Parlons des lampes UV à gallium iodure sur mesure
Si vous avez déjà essayé d’utiliser une lampe au mercure standard et que vous avez constaté qu’elle ne fonctionnait pas correctement – en particulier dans la plage de 250 nm à 350 nm – vous savez ce que c’est que de se sentir frustré. Certaines réactions photochimiques sont vraiment exigeantes en termes de conditions de fonctionnement. C’est là que nos lampes à gallium iodure entrent en jeu.
Pour obtenir les bons résultats chimiques
Ces lampes ne sont pas des produits prêts à l’emploi. Tout dépend de l’équilibre entre le gallium et l’iode. Nous passons beaucoup de temps à ajuster la pression de remplissage, car c’est elle qui détermine les pics d’émission. C’est un travail délicat : même une petite erreur peut entraîner des variations dans la spectre émis. Soudain, les temps de durcissement ou d’usinage deviennent imprévisibles, et vous vous retrouvez avec des pièces endommagées. Nous ne nous contentons pas de solutions universelles ; nous ajustons la composition pour atteindre précisément la longueur d’onde souhaitée.
Chaleur et matériel
Nous utilisons du quartz synthétique de haute pureté pour fabriquer les enveloppes des lampes. Pourquoi ? Parce que le verre ordinaire bloque les rayons UV-C, et il risque même de fondre sous l’effet de la chaleur. Ces lampes génèrent beaucoup de chaleur. Vous devez donc vous assurer que votre boîtier dispose d’un système de refroidissement efficace. Si le quartz subit trop de stress thermique, il se fissurera, ce qui entraînera de gros problèmes. Une chose dont nous sommes fiers, c’est que nous gérons tout nous-mêmes : du tube en quartz brut jusqu’aux joints électrodes. Comme nous contrôlons toute la chaîne d’approvisionnement, nous pouvons maintenir des coûts bas sans compromettre la qualité des matériaux.

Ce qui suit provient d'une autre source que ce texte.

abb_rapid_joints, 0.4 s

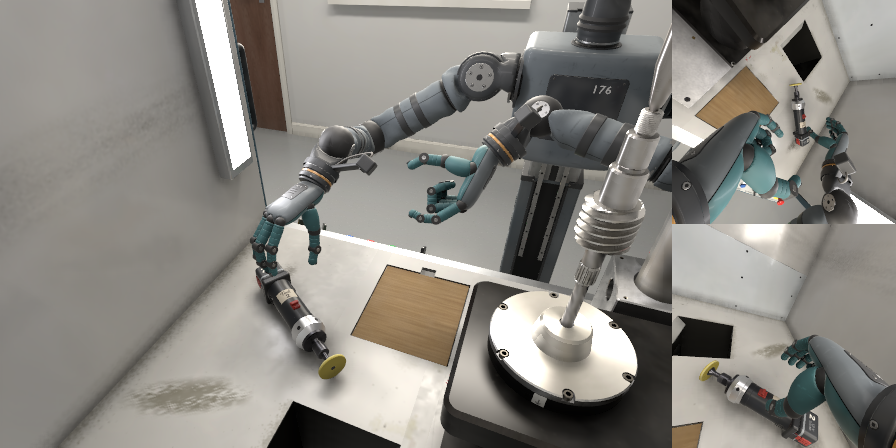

Pour les utiliser dans votre atelier
Si vous possédez déjà des systèmes UV industriels, ces lampes s’intégreront sans problème. Nous pouvons ajuster la longueur et l’emplacement des électrodes pour qu’elles conviennent à votre équipement actuel, sans avoir besoin de reconstruire toute votre machine. Mais attention à deux choses : premièrement, ces lampes ne s’allument pas instantanément. Elles ont un temps de démarrage différent de celui auxquels vous êtes habitué. Il vous faudra donc prendre en compte ce temps de démarrage dans votre programme de traitement. Sinon, les premières pièces traitées ne seront pas suffisamment durcies. Deuxièmement, ne vous fiez pas uniquement à l’apparence du ballast. Il faut que la tension soit adaptée. Sinon, vos électrodes se consumeront beaucoup plus rapidement que prévu.